Compatible Replacement Models
When sourcing these, you have to be careful with the revision suffixes (the “AGA” part). GE boards use a “backward compatible” logic, but it’s not always seamless.
| Original Model | Replacement Model | Compatibility | Main Difference | Change Required | Cost Impact |
|---|---|---|---|---|---|
| DS200LDCCH1A | DS200LDCCH1AGA | ✅ Drop-in | AGA is the later, more stable revision. | None (check jumpers) | Base |
| DS200LDCCH1AGA | DS200LDCCH1BAA | ⚠️ Software | BAA revision often requires firmware chip swap. | Swap EPROMs from old board | +10% |
| DS200LDCCH1AGA | DS215LDCCH1… | ❌ Incompatible | Next-gen board for Mark VI systems. | Different form factor/wiring | +200% |
Pro Tip: If you can’t find an “AGA,” you can often use an “A” version, but you must move the BIOS/Firmware chips (U1, U2, etc.) from your failed board to the new one to ensure the drive parameters remain intact.
Troubleshooting Quick Reference
| Symptom | Possible Cause | Relation | Quick Check | Action |
|---|---|---|---|---|
| 7-Segment Display is Dark | Power Supply failure | ❌ Low | Check 5V/15V test points on the board. | Check the power distribution board first. |
| “LAN Link Lost” Alarm | Faulty LAN Transceiver | ✅ High | Swap ARCNET cables with a known working drive. | If fault stays with the drive, replace the LDCCH board. |
| CPU Red LED Steady | Watchdog Timeout | ✅ High | Cycle power; if it remains red, the board is bricked. | Replace board immediately. |
| Drive Intermittent Trip | Jumper Mismatch | ⚠️ Med | Compare Jumper (JP) settings with the old board. | Photograph old board!

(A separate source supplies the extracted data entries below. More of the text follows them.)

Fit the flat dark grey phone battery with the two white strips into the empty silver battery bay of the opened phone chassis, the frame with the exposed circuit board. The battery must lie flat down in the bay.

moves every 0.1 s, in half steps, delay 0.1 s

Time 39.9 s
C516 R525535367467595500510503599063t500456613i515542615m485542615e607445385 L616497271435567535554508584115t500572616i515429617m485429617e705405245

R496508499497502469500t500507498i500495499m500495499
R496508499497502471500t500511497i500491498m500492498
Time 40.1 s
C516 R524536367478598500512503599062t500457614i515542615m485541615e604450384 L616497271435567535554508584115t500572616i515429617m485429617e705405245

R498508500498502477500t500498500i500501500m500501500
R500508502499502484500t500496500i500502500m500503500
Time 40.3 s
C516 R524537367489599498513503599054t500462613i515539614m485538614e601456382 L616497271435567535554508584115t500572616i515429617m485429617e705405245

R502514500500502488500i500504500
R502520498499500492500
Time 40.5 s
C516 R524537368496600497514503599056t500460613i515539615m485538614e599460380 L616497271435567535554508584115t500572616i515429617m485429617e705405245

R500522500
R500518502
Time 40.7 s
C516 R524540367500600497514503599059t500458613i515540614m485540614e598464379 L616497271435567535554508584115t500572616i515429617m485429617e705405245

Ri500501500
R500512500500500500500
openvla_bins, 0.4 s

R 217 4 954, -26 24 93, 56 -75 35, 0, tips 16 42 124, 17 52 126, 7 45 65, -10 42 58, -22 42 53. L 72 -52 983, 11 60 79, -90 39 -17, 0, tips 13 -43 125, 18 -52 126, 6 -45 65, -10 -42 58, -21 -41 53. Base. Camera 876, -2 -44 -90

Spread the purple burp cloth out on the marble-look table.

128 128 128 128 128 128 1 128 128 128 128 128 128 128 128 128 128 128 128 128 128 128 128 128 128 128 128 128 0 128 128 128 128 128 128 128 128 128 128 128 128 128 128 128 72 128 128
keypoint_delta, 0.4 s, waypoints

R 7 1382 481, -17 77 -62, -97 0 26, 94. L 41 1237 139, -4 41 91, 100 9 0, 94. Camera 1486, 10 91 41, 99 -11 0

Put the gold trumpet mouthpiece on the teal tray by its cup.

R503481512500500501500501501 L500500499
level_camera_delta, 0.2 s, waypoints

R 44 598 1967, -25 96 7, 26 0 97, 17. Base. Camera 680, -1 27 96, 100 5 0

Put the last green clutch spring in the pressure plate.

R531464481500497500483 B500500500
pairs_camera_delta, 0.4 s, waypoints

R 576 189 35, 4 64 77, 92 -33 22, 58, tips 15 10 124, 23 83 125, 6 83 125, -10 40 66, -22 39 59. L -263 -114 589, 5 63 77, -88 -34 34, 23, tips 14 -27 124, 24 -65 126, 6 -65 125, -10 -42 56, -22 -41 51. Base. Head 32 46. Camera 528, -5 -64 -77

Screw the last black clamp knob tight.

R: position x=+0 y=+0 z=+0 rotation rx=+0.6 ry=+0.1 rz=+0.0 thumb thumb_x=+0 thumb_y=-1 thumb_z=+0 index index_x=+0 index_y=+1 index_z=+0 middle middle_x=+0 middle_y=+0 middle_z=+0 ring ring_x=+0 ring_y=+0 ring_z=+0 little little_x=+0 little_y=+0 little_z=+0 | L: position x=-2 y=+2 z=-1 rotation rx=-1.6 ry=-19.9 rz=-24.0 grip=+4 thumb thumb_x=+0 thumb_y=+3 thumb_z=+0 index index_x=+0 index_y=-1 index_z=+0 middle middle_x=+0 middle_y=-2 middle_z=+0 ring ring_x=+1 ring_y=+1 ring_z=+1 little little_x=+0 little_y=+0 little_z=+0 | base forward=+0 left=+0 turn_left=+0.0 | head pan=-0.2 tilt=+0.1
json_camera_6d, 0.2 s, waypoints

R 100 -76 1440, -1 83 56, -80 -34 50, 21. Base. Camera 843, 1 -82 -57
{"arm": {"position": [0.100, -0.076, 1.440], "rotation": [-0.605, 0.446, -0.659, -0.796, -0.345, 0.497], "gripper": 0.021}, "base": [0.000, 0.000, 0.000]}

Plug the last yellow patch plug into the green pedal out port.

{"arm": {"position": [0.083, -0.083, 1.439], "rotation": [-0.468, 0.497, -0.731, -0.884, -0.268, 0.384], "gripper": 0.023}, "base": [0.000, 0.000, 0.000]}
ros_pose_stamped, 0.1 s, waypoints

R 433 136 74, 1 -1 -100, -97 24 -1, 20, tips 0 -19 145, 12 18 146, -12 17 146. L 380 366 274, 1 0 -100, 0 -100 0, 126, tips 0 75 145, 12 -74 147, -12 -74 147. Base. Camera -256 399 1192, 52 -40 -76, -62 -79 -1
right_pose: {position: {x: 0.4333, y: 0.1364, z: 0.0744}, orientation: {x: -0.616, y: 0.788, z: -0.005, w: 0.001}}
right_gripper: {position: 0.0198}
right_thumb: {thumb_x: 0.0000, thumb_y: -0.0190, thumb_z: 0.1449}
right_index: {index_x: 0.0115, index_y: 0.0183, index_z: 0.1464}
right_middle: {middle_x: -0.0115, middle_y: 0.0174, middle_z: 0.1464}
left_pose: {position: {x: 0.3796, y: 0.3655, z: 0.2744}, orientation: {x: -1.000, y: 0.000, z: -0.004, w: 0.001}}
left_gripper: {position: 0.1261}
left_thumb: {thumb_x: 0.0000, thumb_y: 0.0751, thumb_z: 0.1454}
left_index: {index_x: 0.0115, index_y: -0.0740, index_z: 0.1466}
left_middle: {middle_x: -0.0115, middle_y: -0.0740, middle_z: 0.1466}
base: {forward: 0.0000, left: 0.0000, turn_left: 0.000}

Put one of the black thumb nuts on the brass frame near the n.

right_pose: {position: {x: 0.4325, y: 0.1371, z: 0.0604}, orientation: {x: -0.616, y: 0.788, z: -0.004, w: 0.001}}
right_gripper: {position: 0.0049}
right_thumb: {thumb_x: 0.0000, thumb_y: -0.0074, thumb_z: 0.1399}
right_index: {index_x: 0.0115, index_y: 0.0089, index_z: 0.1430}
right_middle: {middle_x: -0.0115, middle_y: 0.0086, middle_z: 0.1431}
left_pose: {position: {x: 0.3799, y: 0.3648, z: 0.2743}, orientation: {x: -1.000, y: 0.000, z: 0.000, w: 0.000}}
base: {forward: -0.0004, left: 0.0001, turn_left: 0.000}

Copy JP positions exactly. |
Common Pitfall: The “Jumper Trap”
I can’t tell you how many times I’ve been called to a site because a “new” board didn’t work, only to find the engineer forgot to move the jumpers. These boards have dozens of JP headers (JP1, JP2, etc.) that define hardware addresses and signal levels. Take a high-res photo of your old board before you pull it out. If those jumpers aren’t identical on the new board, the drive won’t talk to the PLC.
Handling & ESD
These Mark V boards are notoriously sensitive to static. I’ve seen a $2,500 board ruined just because someone touched the connector pins in a dry room without a strap. ❗ Always use an ESD wrist strap when swapping the EPROM chips.